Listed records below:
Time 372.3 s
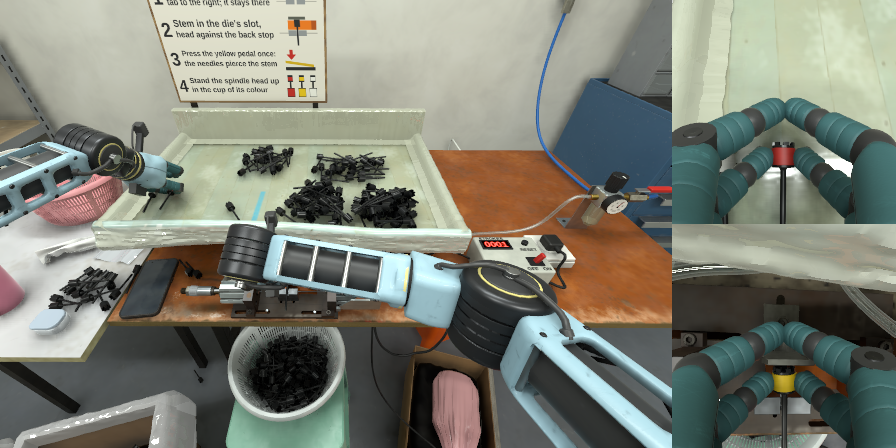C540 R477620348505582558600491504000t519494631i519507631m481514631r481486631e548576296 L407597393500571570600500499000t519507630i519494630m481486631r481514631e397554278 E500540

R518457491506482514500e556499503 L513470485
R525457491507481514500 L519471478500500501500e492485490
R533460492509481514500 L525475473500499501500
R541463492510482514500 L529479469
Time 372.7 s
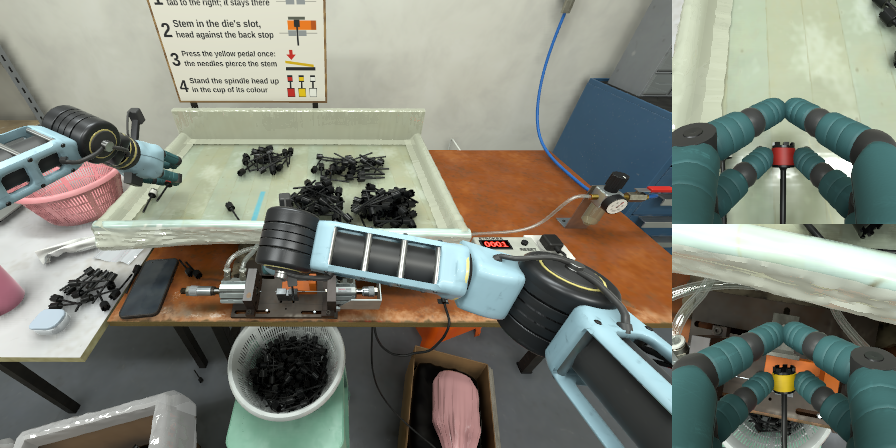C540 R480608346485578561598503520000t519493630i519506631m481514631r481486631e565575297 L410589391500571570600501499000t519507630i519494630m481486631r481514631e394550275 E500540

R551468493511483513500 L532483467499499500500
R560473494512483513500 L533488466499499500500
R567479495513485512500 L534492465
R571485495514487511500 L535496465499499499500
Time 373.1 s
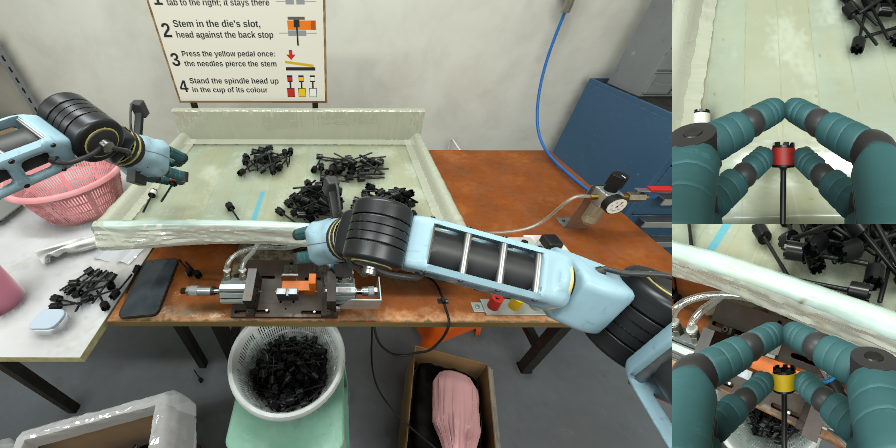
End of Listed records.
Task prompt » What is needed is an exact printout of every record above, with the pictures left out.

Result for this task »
Time 372.3 s
C540 R477620348505582558600491504000t519494631i519507631m481514631r481486631e548576296 L407597393500571570600500499000t519507630i519494630m481486631r481514631e397554278 E500540

R518457491506482514500e556499503 L513470485
R525457491507481514500 L519471478500500501500e492485490
R533460492509481514500 L525475473500499501500
R541463492510482514500 L529479469
Time 372.7 s
C540 R480608346485578561598503520000t519493630i519506631m481514631r481486631e565575297 L410589391500571570600501499000t519507630i519494630m481486631r481514631e394550275 E500540

R551468493511483513500 L532483467499499500500
R560473494512483513500 L533488466499499500500
R567479495513485512500 L534492465
R571485495514487511500 L535496465499499499500
Time 373.1 s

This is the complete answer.